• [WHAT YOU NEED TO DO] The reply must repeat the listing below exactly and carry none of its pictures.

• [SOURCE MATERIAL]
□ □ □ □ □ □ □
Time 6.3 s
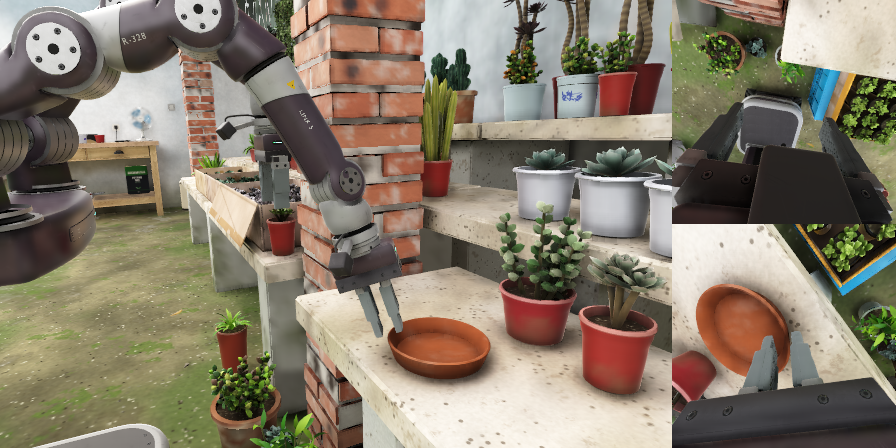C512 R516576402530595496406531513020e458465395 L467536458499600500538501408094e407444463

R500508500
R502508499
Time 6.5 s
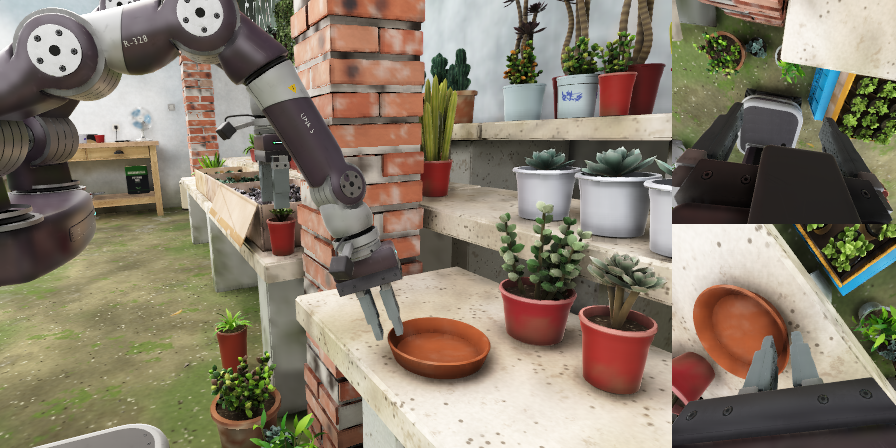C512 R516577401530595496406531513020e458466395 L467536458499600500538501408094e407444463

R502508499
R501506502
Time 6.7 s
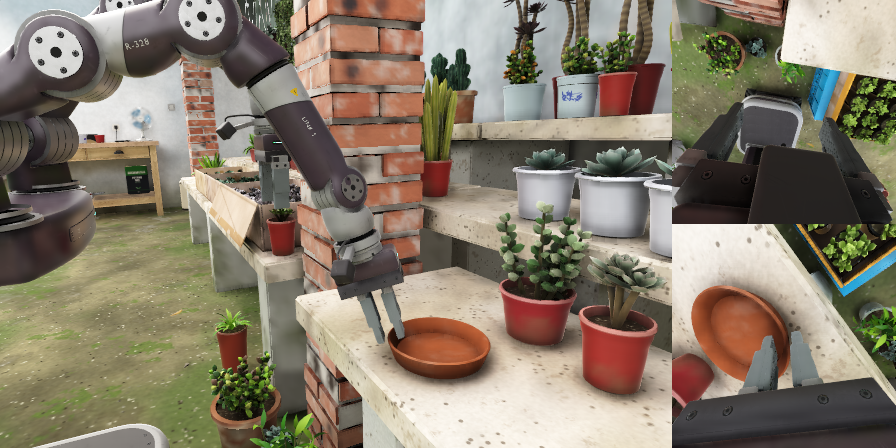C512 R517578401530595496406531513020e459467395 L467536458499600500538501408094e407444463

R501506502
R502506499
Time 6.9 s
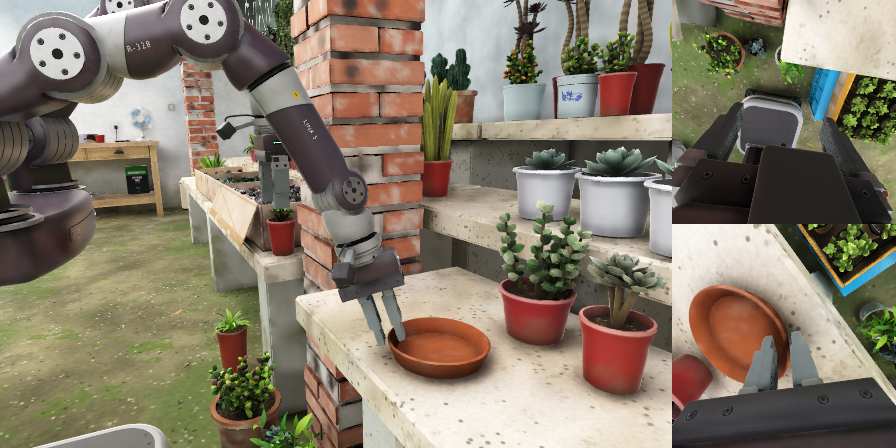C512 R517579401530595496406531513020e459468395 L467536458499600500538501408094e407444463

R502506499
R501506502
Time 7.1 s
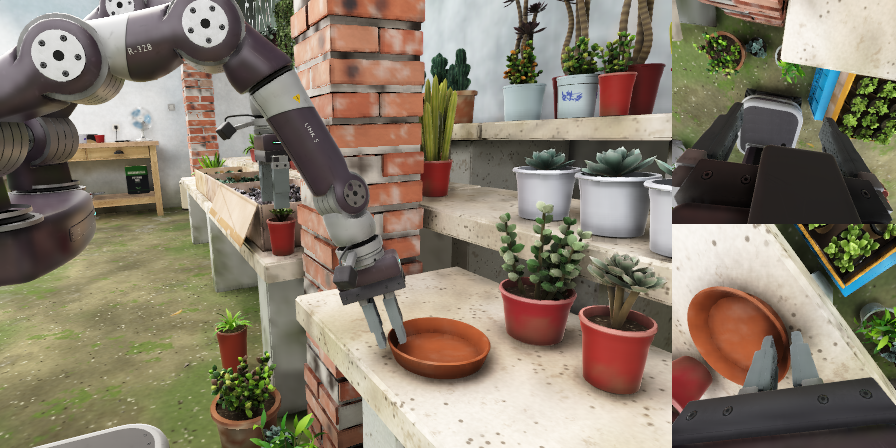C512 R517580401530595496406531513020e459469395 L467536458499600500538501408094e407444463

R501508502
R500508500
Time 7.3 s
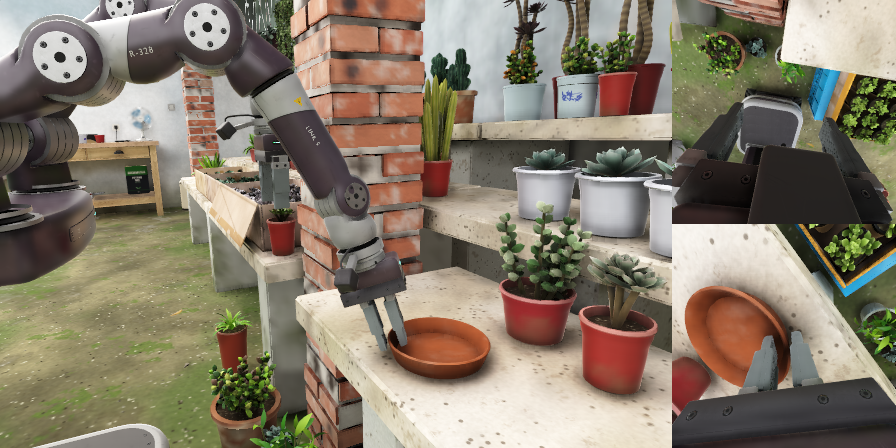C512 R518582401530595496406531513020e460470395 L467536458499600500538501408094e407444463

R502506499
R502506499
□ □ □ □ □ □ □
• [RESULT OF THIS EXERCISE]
Time 6.3 s
C512 R516576402530595496406531513020e458465395 L467536458499600500538501408094e407444463

R500508500
R502508499
Time 6.5 s
C512 R516577401530595496406531513020e458466395 L467536458499600500538501408094e407444463

R502508499
R501506502
Time 6.7 s
C512 R517578401530595496406531513020e459467395 L467536458499600500538501408094e407444463

R501506502
R502506499
Time 6.9 s
C512 R517579401530595496406531513020e459468395 L467536458499600500538501408094e407444463

R502506499
R501506502
Time 7.1 s
C512 R517580401530595496406531513020e459469395 L467536458499600500538501408094e407444463

R501508502
R500508500
Time 7.3 s
C512 R518582401530595496406531513020e460470395 L467536458499600500538501408094e407444463

R502506499
R502506499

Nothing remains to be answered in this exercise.